A cybersecurity researcher shared the inner workings of an “Android malware family.” full hose.
In a report released last week, Axelle Apvrille, a researcher at Fortinet FortiGuard Labs, said the malware “implements malicious components directly within the Flutter code, marking a significant change.” .
Fluhorse was first documented by Checkpoint in early May 2023, detailing attacks against users in East Asia via malicious apps masquerading as ETC and VPBank Neo, popular in Taiwan and Vietnam. The first entry vector for malware is phishing.
The ultimate goal of this app is to steal credentials, credit card details and two-factor authentication (2FA) codes received as SMS to a remote server under the control of the attacker.

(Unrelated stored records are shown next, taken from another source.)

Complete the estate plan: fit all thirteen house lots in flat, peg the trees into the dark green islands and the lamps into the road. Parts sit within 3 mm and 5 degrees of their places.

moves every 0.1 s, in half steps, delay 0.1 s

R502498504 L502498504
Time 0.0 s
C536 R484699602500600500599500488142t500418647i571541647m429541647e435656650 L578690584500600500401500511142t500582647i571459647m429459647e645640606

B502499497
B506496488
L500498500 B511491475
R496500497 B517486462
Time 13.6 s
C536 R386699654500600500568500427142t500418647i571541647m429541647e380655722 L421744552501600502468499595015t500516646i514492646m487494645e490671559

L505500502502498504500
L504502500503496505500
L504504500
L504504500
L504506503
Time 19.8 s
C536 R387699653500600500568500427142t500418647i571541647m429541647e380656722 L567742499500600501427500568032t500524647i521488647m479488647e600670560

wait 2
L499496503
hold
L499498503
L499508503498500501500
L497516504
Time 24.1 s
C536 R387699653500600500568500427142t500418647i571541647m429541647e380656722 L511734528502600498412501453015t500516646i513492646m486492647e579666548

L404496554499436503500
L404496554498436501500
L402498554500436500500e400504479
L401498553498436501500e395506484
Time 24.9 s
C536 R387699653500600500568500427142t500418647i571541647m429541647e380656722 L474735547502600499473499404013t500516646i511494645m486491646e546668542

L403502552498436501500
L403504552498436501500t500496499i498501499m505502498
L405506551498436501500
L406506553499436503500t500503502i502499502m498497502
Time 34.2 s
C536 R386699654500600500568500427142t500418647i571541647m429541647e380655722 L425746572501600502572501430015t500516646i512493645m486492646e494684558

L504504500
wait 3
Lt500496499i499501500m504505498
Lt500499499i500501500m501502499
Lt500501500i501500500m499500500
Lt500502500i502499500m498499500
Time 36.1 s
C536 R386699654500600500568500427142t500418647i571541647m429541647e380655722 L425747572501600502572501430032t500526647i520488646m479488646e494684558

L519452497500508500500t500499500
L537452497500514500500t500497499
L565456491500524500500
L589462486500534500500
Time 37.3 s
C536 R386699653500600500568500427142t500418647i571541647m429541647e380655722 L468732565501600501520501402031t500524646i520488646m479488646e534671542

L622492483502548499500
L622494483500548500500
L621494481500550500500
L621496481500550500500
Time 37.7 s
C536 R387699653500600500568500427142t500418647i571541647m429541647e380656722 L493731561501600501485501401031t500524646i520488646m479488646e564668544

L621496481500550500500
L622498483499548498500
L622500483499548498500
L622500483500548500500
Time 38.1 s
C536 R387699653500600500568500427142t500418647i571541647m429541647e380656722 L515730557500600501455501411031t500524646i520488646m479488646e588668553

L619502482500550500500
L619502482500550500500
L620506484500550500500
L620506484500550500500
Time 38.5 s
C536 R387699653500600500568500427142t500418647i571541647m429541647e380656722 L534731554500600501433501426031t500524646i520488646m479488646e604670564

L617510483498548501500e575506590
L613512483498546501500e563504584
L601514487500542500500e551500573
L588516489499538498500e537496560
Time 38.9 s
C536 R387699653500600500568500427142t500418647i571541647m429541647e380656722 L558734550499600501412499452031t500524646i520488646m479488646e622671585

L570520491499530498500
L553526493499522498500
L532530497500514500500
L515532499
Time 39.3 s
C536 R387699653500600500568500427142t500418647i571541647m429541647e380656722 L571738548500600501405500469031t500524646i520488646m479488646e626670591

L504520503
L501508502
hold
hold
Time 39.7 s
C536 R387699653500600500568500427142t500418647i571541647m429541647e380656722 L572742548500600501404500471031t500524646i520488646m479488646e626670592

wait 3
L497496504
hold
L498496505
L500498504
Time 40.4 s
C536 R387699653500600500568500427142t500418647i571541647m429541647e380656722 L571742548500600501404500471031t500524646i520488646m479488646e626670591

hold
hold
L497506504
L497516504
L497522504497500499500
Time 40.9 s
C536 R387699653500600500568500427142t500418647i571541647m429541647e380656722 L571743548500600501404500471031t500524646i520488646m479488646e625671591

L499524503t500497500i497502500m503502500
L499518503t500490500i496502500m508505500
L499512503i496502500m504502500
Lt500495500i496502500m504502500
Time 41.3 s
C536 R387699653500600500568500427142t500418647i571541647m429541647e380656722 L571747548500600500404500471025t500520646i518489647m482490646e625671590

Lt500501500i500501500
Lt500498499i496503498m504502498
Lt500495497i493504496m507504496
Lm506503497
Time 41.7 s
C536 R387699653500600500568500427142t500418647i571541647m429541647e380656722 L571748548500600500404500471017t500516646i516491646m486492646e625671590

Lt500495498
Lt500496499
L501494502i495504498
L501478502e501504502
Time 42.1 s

Fortinet’s latest research, which reverse-engineered a Fluhorse sample that was uploaded to VirusTotal on June 11, 2023, shows that the malware has evolved and incorporated further sophistication by hiding an encrypted payload in a packer. suggests that there are
“Decryption is performed at a native level (to enhance reverse engineering) using OpenSSL’s EVP encryption API,” explained Apvrille. The encryption algorithm is his AES-128-CBC, whose implementation uses the same hardcoded strings for the key and initialization vector (IV).
The decrypted payload, a ZIP file, contains a Dalvik executable (.dex). This file is installed on the device and listens for incoming SMS messages and spills them to a remote server.
“Unfortunately, we expect more malicious Flutter apps to be released in the future, so statically reversing Flutter applications is a breakthrough for antivirus researchers,” said Apvrille. says.